Ab Initio Calculations of XUV Ground and Excited States for First-Row Transition Metal Oxides


Transient X-ray spectroscopies have become ubiquitous in studying photoexcited dynamics in solar energy materials due to their sensitivity to carrier occupations and local chemical or structural dynamics. The interpretation of solid-state photoexcited dynamics, however, is complicated by the core–hole perturbation and the resulting many-body dynamics. Here, an ab initio, Bethe–Salpeter equation (BSE) approach is developed that can incorporate photoexcited state effects for solid-state materials. The extreme ultraviolet (XUV) absorption spectra for the ground, photoexcited, and thermally expanded states of first row transition metal oxides─TiO₂, α-Cr₂O₃, β-MnO₂, α-Fe₂O₃, Co₃O₄, NiO, CuO, and ZnO─are calculated to demonstrate the accuracy of this approach.
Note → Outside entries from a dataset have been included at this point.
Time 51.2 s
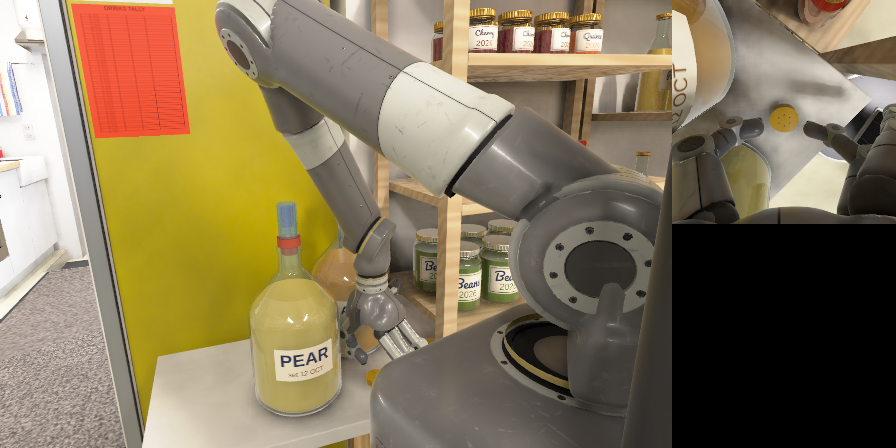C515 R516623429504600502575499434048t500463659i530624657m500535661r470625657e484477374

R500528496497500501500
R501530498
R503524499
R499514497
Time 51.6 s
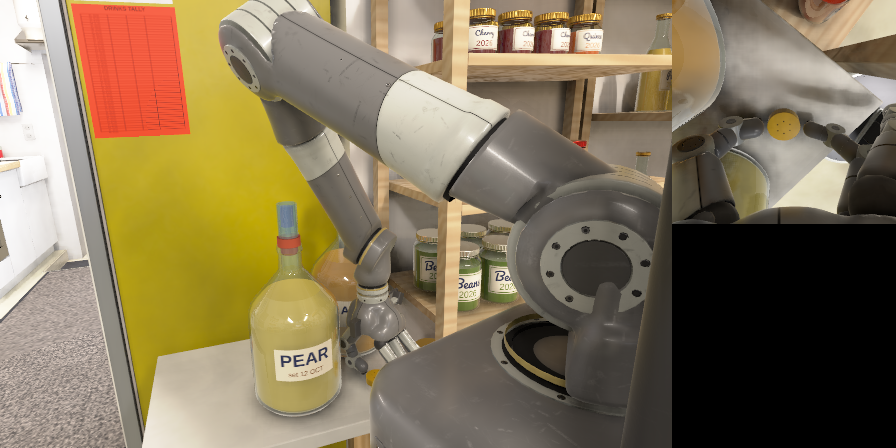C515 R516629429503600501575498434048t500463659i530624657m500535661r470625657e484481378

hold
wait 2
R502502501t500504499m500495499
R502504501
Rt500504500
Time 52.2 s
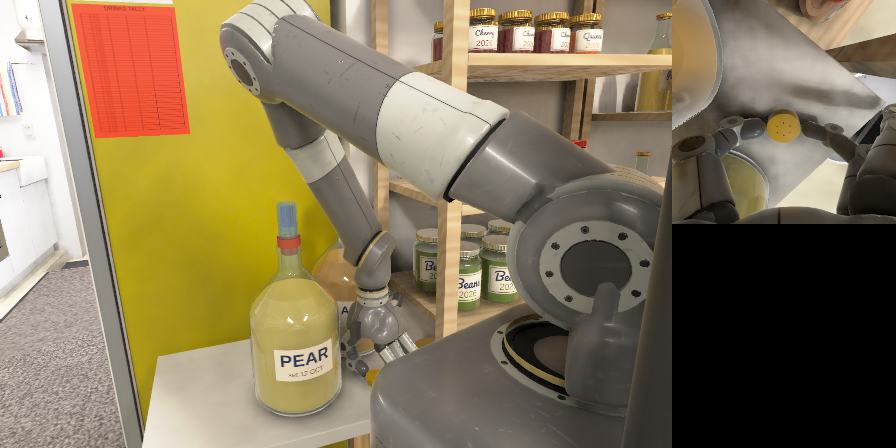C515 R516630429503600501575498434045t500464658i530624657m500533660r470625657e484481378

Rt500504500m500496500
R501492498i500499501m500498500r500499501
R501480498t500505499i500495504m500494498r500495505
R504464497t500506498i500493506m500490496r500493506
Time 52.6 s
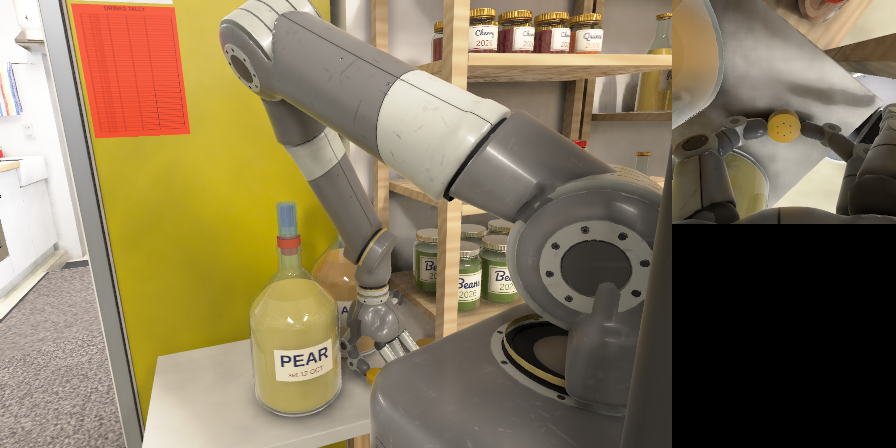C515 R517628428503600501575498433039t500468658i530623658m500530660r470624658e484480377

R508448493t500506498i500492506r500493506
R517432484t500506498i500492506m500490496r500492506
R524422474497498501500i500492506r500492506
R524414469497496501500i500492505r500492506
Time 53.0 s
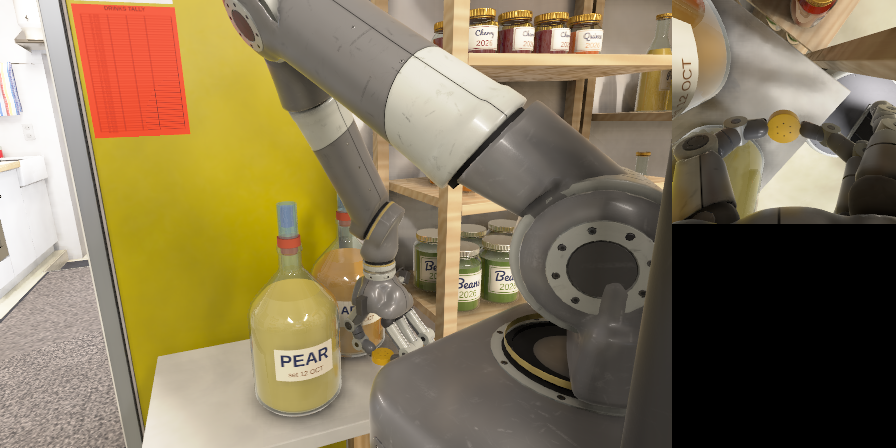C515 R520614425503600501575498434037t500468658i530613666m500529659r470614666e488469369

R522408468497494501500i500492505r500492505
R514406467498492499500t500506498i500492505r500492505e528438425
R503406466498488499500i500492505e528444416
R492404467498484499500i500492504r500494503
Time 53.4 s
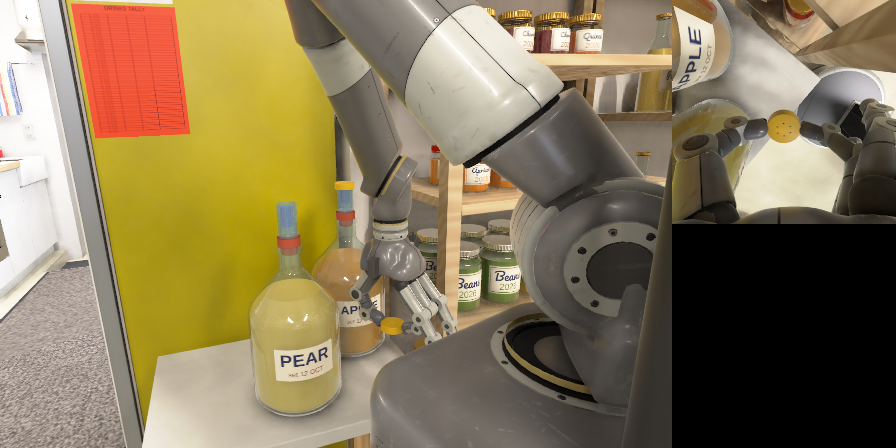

The theory is used to decompose the core–valence excitons into the separate components of the X-ray transition Hamiltonian for each of the transition metal oxides investigated. The decomposition provides a physical intuition about the origins of XUV spectral features as well as how the spectra will change following photoexcitation. The method is easily generalized to other K, L, M, and N edges to provide a general approach for analyzing transient X-ray absorption or reflection data.

Additional Information

© 2023 American Chemical Society. Any opinions, findings, and conclusions or recommendations expressed in this material are those of the author(s) and do not necessarily reflect the views of the United States Air Force. The computations presented here were conducted in the Resnick High Performance Computing Center. This material is based upon work supported by the Air Force Office of Scientific Research under award number FA9550-21-1-0022. I.M.K. was supported by an NSF Graduate Research Fellowship (DGE-1745301). W.L. was supported by the Korea Foundation for Advanced Studies (KFAS) Graduate Research Fellowship. The Resnick High Performance Computing Center is a facility supported by the Resnick Sustainability Institute at the California Institute of Technology. Author Contributions. All authors have given approval to the final version of the manuscript. The authors declare no competing financial interest.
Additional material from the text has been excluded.